I would like to know if you have some insights to synchronize batch and real time ingestion.

Here is my usecase:

  • using kafka indexing service to update Druid in real time during the day (several segments could be created)

  • executing a batch at night that will overwrite segments (granularity DAY)

The batch is the source of truth that’s why it overwrites the real time data. However the batch perimeter can be different than the real time and so some real time data in the segment have to be kept during several days.

  • Batch

  • data => S3 => IngestionSpec => Druid

  • Real time

  • data => kafka

  • SupervisorSpec => Druid

  • S3 (streaming app)

Here are the scenarios I could imagine

  • RealTime Always Up
  • Data are stored on S3 (batch)
  • Data from kafka are stored on S3 and read by supervisor spec (realtime)
  • At Batch Execution, all S3 data (batch and realtime) are sent to Druid (Overwrite)

=> Possible DataLoss (if realtime has consumed messages directly from kafka during the batch execution)

  • Stop Realtime at batch execution

  • Data are stored on S3 (batch)

  • Data from kafka are stored on S3 and read by supervisor spec (realtime)

  • At Batch Execution

  • supervisor is suspended

  • all S3 data (batch and realtime) are sent to Druid (Overwrite)
    => Possible Duplicate Data (no synchronization between streaming app that write on S3 and the supervisor. As the supervisor is stopped, the streaming app can read more data on kafka therefore when the supervisor is restarted, it will process the same data twice)

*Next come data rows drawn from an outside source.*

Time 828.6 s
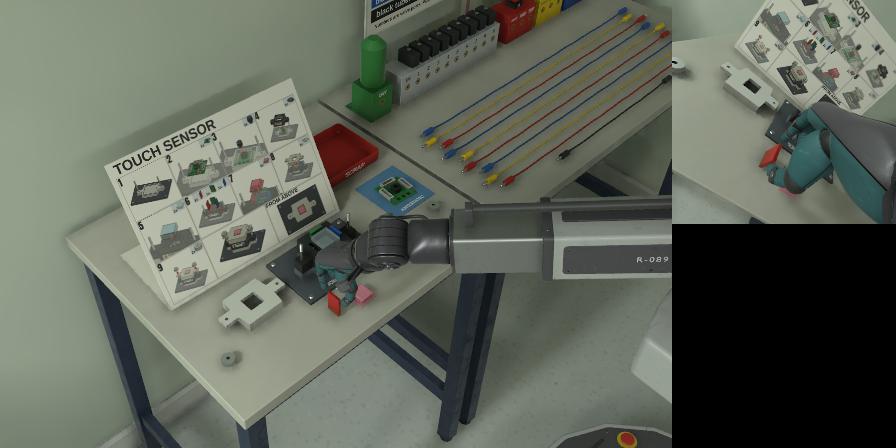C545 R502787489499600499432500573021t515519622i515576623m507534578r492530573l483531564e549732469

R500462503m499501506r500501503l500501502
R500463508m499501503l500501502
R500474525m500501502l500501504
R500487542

  • Secure on S3 before Realtime Druid

  • Data are stored on S3 (batch)

  • Data from kafka are stored on S3 THEN read by supervisor spec (realtime) (a new topic is needed: kafka_in => streaming app => kafka_out => Supervisor Spec)

  • At Batch Execution

  • streaming app is stopped

  • supervisor must have read all messages in kafka_out

  • all S3 data (batch and realtime) are sent to Druid (Overwrite)
    => OK but Increase Latency

Without going in details in my workflow, if anybody knows a general way to handle synchronization between real time and batch, it would be really helpful.

Thanks.

Erwan

Hey Erwan,

Just wondering if you found the right approach to this?

Regards,

Ayushi